Cumpre sublinhar que este regime está parcialmente vigente na UE desde 1966, data da aprovação da primeira diretiva, e que foi nesse ano que se estabeleceram as primeiras regras contra propagação e cruzamento indesejáveis de sementes. Não é algo novo que esteja agora a chegar à Europa por via das patentes ou das grandes multinacionais. O que não invalida, porém, que o regulamento agora em discussão a nível comunitário tenha por fim impor uma disciplina muito mais abrangente e minuciosamente esmagadora, especialmente pelo peso financeiro das medidas que impõe aos particulares, sem que – por força da natureza jurídica do regulamento – cada Estado-membro possa servir de adaptador e amortecedor da dureza das medidas. Em resumo, o regulamento, a ser aprovado, irá pôr em vigor um jogo bastante duro no qual as empresas mais fortes alinharão sem grande dificuldade e os pequenos produtores com grande dificuldade, mesmo com taxas reduzidas.

Acresce que praticamente toda a adaptabilidade do regulamento, todos aqueles aspetos que podem ser suavizados – em benefício os particulares e até de fins maiores ou extraordinários do bem comum, como a suspensão da disciplina do regulamento em caso de catástrofe natural que obrigue a plantar o que houver – ficam nas mãos do poder executivo por via das mais de trinta delegações de poderes previstas em benefício da Comissão.

 A rejeição do regulamento pelo Parlamento em 11/03/2014 não pôs fim a este processo legislativo em que Parlamento e Conselho decidem juntos, ficando agora o texto do regulamento à espera da primeira leitura por parte do Conselho, que poderá concordar com a rejeição do Parlamento, ou não, caso em que o processo seguirá para conciliação.

O grande risco nesta questão, quanto a mim, começa ao nível elementar do vocabulário. Inúmeras notícias de 06/05/2013 dizem que “a Comissão Europeia aprovou”, referindo-se à apresentação da proposta ao Parlamento e ao Conselho, e estes é que são os órgãos que detêm o poder de aprovação. É evidente que a Comissão tem de, internamente, aprovar os textos que apresenta ao Parlamento e ao Conselho, mas essa aprovação é irrelevante e, em rigor, devia ter sido dito que “a Comissão propôs ao Parlamento e ao Conselho”, nunca que “aprovou”.

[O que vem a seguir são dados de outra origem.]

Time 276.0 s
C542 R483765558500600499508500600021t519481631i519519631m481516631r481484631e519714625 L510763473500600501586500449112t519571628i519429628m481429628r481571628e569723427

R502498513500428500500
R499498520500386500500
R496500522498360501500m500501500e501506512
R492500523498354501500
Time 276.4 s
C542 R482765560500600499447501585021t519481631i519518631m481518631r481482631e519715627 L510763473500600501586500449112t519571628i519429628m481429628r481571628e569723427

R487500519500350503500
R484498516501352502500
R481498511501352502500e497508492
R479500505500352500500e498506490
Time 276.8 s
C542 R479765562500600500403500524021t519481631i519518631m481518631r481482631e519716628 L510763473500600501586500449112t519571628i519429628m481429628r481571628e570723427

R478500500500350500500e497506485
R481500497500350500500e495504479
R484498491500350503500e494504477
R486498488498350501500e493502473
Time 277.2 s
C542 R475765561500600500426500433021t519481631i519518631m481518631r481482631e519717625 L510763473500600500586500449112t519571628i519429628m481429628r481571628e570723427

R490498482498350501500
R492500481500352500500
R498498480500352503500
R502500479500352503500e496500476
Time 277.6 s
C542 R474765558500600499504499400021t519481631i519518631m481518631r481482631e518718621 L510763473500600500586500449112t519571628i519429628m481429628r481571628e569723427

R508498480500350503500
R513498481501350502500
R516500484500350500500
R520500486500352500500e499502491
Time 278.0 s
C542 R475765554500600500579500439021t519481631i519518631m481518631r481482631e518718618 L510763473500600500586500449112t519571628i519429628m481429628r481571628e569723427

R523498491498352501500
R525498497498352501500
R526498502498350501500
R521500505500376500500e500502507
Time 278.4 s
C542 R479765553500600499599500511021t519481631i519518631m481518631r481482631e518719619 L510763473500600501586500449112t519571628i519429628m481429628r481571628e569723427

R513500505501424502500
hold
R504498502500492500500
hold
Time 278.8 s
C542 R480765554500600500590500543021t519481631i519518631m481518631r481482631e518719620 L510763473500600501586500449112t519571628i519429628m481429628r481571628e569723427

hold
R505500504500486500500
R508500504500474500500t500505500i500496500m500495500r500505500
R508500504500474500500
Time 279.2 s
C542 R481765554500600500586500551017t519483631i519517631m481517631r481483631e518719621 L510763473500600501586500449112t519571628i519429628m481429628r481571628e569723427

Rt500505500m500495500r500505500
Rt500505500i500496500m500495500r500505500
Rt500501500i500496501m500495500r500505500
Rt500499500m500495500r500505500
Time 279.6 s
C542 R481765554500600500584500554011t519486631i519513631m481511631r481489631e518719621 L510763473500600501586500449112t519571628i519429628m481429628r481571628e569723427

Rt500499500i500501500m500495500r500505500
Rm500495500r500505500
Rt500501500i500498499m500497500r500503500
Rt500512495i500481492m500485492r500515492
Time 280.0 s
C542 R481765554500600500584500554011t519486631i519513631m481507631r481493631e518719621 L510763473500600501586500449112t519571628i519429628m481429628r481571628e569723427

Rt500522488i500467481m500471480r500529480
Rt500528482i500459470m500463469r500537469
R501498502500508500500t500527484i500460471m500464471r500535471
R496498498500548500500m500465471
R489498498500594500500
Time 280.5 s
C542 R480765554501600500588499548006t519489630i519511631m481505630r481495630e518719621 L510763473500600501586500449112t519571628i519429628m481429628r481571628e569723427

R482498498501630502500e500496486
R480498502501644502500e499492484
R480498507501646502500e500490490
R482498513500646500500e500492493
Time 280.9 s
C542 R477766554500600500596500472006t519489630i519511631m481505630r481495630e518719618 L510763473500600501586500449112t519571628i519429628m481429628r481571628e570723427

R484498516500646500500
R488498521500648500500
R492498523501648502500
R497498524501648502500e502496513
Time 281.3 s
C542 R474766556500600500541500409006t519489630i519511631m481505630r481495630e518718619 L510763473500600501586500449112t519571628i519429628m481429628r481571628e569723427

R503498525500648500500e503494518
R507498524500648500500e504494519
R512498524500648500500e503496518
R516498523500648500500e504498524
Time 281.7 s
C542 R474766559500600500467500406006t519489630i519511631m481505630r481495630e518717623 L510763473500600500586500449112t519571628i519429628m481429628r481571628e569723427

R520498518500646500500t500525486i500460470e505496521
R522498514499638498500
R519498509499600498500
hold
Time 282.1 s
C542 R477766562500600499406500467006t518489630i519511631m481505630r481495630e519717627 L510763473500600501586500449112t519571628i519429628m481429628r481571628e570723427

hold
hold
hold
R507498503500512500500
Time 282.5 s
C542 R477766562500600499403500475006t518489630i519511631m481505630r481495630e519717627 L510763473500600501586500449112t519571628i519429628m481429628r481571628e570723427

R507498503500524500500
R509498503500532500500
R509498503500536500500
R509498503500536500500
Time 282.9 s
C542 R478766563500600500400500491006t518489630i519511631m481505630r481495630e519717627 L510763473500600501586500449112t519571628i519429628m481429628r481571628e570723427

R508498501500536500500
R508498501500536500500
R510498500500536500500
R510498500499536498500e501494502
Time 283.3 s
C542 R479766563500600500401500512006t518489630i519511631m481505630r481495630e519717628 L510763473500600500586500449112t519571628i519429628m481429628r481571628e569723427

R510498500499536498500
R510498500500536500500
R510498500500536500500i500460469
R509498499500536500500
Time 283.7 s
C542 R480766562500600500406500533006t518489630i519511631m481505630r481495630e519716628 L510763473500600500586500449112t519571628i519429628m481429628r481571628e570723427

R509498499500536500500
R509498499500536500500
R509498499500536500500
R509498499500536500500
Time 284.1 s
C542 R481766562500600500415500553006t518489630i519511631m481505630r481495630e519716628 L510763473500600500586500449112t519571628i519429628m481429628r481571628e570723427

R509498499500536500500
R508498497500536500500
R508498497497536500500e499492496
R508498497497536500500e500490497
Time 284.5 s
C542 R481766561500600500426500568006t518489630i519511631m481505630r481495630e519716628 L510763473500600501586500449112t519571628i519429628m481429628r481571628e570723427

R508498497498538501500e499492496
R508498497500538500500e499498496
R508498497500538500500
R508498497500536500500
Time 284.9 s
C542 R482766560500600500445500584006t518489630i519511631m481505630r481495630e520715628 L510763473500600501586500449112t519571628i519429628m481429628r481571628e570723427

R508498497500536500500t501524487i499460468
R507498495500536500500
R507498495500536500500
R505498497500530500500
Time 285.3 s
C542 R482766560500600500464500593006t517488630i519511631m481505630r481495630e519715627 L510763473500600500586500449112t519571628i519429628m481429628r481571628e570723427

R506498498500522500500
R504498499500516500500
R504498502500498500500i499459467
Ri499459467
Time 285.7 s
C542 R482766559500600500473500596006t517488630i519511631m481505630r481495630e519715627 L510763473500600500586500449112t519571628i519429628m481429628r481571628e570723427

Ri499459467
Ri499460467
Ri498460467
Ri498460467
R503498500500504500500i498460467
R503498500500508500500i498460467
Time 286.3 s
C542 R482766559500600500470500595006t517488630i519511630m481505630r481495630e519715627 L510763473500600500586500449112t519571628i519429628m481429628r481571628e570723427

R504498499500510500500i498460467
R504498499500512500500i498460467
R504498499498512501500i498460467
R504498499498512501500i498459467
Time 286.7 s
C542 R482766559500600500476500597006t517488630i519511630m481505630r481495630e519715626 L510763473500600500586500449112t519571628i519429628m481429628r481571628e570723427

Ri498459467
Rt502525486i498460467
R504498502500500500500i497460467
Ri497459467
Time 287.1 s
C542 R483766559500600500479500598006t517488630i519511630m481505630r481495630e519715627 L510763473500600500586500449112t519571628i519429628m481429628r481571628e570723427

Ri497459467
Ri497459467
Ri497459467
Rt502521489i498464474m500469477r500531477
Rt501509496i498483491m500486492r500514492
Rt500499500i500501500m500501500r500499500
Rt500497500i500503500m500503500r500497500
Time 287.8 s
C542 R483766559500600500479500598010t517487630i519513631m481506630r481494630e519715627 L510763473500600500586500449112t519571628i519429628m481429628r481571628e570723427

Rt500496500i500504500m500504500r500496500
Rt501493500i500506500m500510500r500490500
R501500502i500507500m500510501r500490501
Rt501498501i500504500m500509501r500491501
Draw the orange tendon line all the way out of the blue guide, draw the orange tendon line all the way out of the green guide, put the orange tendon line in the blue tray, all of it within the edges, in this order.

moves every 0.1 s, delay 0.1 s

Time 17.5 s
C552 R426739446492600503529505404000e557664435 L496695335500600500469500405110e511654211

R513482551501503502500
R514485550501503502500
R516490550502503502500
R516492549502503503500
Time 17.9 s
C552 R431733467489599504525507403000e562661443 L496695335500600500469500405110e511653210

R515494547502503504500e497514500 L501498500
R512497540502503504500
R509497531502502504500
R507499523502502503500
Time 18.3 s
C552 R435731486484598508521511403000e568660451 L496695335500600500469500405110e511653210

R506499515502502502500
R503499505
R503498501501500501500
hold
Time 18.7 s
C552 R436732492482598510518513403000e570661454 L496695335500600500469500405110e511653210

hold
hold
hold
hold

Um dos alarmes que li falava da criminalização da venda ou troca de sementes que venha a fugir à disciplina do regulamento. Este é um dos poucos aspetos que fica ao critério dos Estados-membros e será o poder legislativo respetivo a determinar que sanções serão aplicadas à violação do regulamento. Dificilmente serão penais as sanções previstas para os pequenos operadores e para os agricultores e jardineiros amadores, mais facilmente serão penais para os operadores profissionais, mas tal não será de todo determinado por força da eventual aprovação do regulamento.

Ao não distinguirem, também, entre a disciplina da patenteabilidade (Convenção de Munique) e a disciplina da produção e disponibilização no mercado do material de reprodução vegetal (regulamento em aprovação), os opositores de um e de outro correm o risco de apresentar o seu contraditório nas instâncias e nos procedimentos errados. Assim, por exemplo, alguns textos apresentados por alguns partidos europeus de vários países ao Parlamento Europeu, contra o regulamento da reprodução vegetal, insurgiam-se contra a atribuição de patentes.  

Embora sejam regimes distintos, a força dos grandes produtores de sementes no mercado poderá tornar-se insustentável pelo efeito conjunto do regulamento sobre produção e disponibilização no mercado de material de reprodução vegetal (se vier a ser aprovado) e da Convenção de Munique.

Entretanto, enquanto toda a gente une esforços e protestos contra o projeto de regulamento sobre produção e disponibilização no mercado de material de reprodução vegetal, mesmo quanto a matérias que o regulamento não disciplina, o European Patent Office vai, com alguma tranquilidade, tecendo importante jurisprudência em torno dos conceitos de “processo essencialmente biológico de obtenção de vegetais” e de “processo microbiológico” do artigo 53.º da Convenção de Munique, com todo um historial de empresas a pedirem e por vezes a obterem, aí sim, patentes sobre tomates, brócolos, melões e outras espécies fundamentais da dieta elementar humana.

 


[1] Pseudónimo do jornalista britânico Sam Youd.